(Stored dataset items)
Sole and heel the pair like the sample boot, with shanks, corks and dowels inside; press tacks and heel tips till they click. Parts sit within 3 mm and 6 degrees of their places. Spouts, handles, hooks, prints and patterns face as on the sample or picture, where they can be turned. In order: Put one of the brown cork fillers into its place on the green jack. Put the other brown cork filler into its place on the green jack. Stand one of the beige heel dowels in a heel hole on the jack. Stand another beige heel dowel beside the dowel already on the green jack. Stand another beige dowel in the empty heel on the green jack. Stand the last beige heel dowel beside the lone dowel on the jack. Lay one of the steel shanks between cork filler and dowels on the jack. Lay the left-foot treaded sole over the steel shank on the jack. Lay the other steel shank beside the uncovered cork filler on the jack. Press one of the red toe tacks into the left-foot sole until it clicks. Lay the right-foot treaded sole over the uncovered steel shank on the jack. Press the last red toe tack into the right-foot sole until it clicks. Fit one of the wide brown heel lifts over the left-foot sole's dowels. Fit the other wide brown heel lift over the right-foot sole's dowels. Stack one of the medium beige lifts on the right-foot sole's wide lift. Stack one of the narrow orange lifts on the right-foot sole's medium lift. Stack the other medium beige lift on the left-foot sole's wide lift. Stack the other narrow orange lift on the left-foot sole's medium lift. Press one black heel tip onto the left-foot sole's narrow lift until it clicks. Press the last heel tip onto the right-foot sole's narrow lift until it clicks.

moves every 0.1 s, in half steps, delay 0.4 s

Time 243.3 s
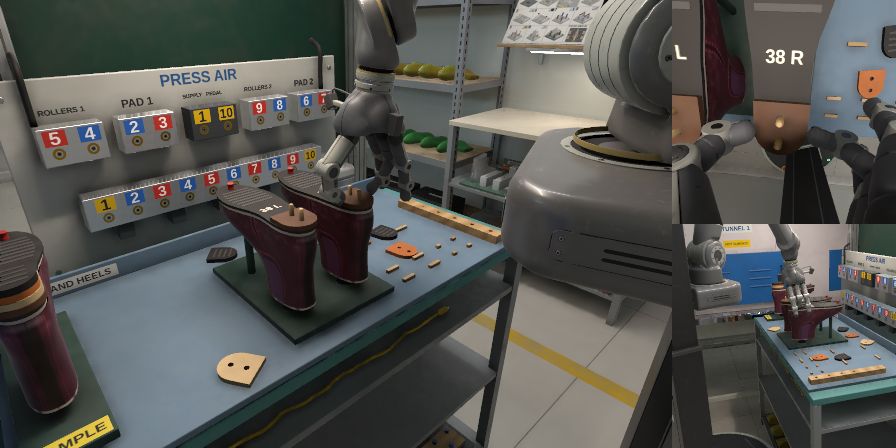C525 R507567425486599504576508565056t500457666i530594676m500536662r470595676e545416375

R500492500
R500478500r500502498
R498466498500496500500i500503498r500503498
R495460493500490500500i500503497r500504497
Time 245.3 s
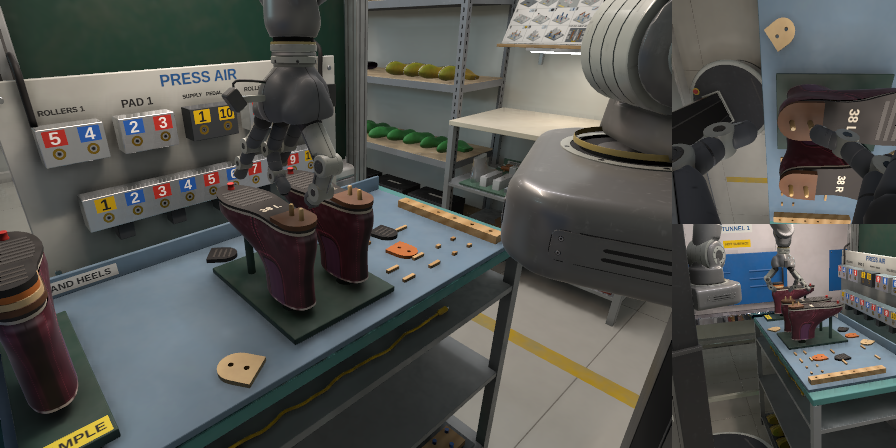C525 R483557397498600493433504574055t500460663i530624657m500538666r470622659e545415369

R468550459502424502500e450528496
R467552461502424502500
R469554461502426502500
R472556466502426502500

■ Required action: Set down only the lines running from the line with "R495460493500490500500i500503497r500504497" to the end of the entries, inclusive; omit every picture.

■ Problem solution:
R495460493500490500500i500503497r500504497
Time 245.3 s
C525 R483557397498600493433504574055t500460663i530624657m500538666r470622659e545415369

R468550459502424502500e450528496
R467552461502424502500
R469554461502426502500
R472556466502426502500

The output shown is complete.